Retorno às aulas
Por: Cristina Vergnano
Se não fosse a pandemia… Palavra gozada, essa. Lembra uma batida, pan, pan, pan, ou quase a chacoalhada de um pandeiro, seguida da lamúria de um gato manhoso, que mia, mia e mia no ouvido da gente. Não é tão ruim quanto a coisa. Ao contrário, eu a sinto até um pouco macia do meio pro final. Já quarentena me parece opressiva e mais longa. Explode seca duas vezes. Grita com uma gargalhada debochada – qua, qua, qua – e, depois, me dá um tapa na cara ou um teco nas ideias – te, te, te. Além do mais, sai pelo nariz, como se eu já me sentisse, só de falar nela, entupido da tal covid. Tá, pandemia também é fanha, mas eu sinto diferente. Fazer o quê?

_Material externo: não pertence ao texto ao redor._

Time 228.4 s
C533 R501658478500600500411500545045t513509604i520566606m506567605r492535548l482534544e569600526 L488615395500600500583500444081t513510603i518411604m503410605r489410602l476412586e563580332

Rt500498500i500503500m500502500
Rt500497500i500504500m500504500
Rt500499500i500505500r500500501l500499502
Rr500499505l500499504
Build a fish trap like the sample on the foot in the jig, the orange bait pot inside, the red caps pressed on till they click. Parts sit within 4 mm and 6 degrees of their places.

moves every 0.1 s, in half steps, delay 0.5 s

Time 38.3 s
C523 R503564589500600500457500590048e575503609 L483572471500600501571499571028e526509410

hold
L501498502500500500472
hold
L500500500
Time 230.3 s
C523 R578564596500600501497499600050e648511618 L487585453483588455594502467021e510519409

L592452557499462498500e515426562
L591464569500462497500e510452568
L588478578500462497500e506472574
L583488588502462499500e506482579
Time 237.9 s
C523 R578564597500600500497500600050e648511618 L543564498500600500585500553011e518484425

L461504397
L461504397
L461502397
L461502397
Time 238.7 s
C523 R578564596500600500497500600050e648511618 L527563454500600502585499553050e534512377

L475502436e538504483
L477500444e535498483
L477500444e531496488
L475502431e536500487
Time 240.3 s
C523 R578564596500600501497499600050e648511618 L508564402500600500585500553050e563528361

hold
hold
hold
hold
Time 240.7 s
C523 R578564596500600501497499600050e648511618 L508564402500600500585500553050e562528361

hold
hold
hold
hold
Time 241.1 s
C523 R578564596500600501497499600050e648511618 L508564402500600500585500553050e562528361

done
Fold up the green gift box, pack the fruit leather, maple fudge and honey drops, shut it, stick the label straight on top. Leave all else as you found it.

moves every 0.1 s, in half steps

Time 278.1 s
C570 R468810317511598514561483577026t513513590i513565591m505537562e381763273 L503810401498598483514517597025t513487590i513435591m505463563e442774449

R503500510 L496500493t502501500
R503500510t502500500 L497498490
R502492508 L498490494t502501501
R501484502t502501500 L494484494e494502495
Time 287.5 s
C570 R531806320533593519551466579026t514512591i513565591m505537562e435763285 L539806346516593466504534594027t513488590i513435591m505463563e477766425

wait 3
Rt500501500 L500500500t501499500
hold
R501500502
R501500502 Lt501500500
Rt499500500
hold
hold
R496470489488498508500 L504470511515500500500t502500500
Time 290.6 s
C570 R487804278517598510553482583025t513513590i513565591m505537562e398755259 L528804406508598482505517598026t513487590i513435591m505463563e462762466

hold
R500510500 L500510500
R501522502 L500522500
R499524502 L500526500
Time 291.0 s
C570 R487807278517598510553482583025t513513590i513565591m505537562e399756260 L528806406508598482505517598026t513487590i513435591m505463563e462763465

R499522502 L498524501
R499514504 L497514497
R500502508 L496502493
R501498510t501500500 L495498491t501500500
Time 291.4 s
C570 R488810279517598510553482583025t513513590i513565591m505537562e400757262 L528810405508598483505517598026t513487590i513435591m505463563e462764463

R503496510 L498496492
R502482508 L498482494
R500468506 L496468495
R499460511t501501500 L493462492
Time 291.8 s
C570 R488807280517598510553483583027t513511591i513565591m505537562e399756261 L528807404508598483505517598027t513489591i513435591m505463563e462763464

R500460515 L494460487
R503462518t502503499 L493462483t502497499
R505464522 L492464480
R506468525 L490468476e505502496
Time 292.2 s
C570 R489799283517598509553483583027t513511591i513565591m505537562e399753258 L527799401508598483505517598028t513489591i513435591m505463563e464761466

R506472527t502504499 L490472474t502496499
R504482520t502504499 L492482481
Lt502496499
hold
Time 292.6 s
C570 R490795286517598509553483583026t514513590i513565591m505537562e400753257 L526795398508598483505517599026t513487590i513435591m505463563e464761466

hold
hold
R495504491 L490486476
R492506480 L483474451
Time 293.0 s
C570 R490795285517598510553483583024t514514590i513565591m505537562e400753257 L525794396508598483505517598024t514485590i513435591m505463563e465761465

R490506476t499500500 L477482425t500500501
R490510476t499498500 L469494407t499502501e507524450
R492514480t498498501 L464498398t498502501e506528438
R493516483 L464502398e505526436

Bem, se não fosse a pandemia e a maldita quarentena com isolamento, eu não tinha ficado tanto tempo longe da escola. Daí, o que antes era um aborrecimento, virou desejo e expectativa.
Escola. Argola do brinco da Silvinha, tão linda, tão fresca, tão fluida. Marola das ondas da praia que batem no píer do outro lado da rua. Sacola de frutas que a mãe me pede pra levar pra casa, da loja do seu Juca, após a saída.
Hoje é o dia! O regresso rola roliço como uma bola rua abaixo, na Ladeira do Escorrega. E me leva, ligeiro, flutuante, faminto de encontros, porque o peito estala de saudades, mesmo da obrigação e do tédio.
Na sala, caras novas e antigas. A professora. A chamada. O Dunga, gozado e atrapalhado. O Patrik, alto, arrogante, áspero. A Catarina, sempre tão séria e tímida. E a Silvinha, sinuosa, serena, sentada ao meu lado como se fosse ontem o dia em que uma centelha faiscou no seu olho.
A matemática se rabiscava no quadro, enquanto a biologia e a química se esqueciam de vírus, máscaras, álcool e só pensavam que a vida voltava para ser vivida.